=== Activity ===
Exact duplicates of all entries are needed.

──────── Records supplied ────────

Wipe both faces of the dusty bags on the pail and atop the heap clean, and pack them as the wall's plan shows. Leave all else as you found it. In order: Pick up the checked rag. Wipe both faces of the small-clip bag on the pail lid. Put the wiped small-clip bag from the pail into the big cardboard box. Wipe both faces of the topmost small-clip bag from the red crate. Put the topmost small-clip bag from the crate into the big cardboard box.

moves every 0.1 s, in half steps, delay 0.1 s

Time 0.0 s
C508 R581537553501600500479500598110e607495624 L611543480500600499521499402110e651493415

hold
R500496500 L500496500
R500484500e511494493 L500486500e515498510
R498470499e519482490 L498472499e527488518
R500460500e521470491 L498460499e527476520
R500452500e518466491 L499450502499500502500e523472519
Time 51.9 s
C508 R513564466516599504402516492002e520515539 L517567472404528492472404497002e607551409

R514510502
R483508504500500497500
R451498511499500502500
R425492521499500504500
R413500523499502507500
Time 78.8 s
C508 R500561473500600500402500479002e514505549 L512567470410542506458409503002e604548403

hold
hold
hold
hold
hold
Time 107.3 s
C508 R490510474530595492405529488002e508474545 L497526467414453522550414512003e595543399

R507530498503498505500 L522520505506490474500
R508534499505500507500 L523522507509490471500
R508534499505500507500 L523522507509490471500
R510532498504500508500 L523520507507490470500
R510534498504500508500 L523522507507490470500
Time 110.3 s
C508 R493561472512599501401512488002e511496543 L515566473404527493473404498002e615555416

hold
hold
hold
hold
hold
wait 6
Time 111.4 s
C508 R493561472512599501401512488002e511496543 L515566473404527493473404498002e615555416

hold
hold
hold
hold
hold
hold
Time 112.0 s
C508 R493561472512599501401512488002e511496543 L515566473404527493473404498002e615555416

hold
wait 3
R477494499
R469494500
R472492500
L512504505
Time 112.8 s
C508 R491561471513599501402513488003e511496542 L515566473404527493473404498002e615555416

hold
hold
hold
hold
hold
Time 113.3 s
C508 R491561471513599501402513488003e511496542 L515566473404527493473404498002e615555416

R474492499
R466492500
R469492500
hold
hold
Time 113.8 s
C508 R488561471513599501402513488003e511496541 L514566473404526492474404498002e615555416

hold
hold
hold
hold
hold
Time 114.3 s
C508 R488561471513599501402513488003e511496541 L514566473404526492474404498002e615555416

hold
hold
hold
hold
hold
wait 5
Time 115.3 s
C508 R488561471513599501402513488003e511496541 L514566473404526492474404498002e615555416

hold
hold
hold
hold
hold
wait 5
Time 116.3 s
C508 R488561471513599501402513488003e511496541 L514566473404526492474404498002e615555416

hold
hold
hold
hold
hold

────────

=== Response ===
Wipe both faces of the dusty bags on the pail and atop the heap clean, and pack them as the wall's plan shows. Leave all else as you found it. In order: Pick up the checked rag. Wipe both faces of the small-clip bag on the pail lid. Put the wiped small-clip bag from the pail into the big cardboard box. Wipe both faces of the topmost small-clip bag from the red crate. Put the topmost small-clip bag from the crate into the big cardboard box.

moves every 0.1 s, in half steps, delay 0.1 s

Time 0.0 s
C508 R581537553501600500479500598110e607495624 L611543480500600499521499402110e651493415

hold
R500496500 L500496500
R500484500e511494493 L500486500e515498510
R498470499e519482490 L498472499e527488518
R500460500e521470491 L498460499e527476520
R500452500e518466491 L499450502499500502500e523472519
Time 51.9 s
C508 R513564466516599504402516492002e520515539 L517567472404528492472404497002e607551409

R514510502
R483508504500500497500
R451498511499500502500
R425492521499500504500
R413500523499502507500
Time 78.8 s
C508 R500561473500600500402500479002e514505549 L512567470410542506458409503002e604548403

hold
hold
hold
hold
hold
Time 107.3 s
C508 R490510474530595492405529488002e508474545 L497526467414453522550414512003e595543399

R507530498503498505500 L522520505506490474500
R508534499505500507500 L523522507509490471500
R508534499505500507500 L523522507509490471500
R510532498504500508500 L523520507507490470500
R510534498504500508500 L523522507507490470500
Time 110.3 s
C508 R493561472512599501401512488002e511496543 L515566473404527493473404498002e615555416

hold
hold
hold
hold
hold
wait 6
Time 111.4 s
C508 R493561472512599501401512488002e511496543 L515566473404527493473404498002e615555416

hold
hold
hold
hold
hold
hold
Time 112.0 s
C508 R493561472512599501401512488002e511496543 L515566473404527493473404498002e615555416

hold
wait 3
R477494499
R469494500
R472492500
L512504505
Time 112.8 s
C508 R491561471513599501402513488003e511496542 L515566473404527493473404498002e615555416

hold
hold
hold
hold
hold
Time 113.3 s
C508 R491561471513599501402513488003e511496542 L515566473404527493473404498002e615555416

R474492499
R466492500
R469492500
hold
hold
Time 113.8 s
C508 R488561471513599501402513488003e511496541 L514566473404526492474404498002e615555416

hold
hold
hold
hold
hold
Time 114.3 s
C508 R488561471513599501402513488003e511496541 L514566473404526492474404498002e615555416

hold
hold
hold
hold
hold
wait 5
Time 115.3 s
C508 R488561471513599501402513488003e511496541 L514566473404526492474404498002e615555416

hold
hold
hold
hold
hold
wait 5
Time 116.3 s
C508 R488561471513599501402513488003e511496541 L514566473404526492474404498002e615555416

hold
hold
hold
hold
hold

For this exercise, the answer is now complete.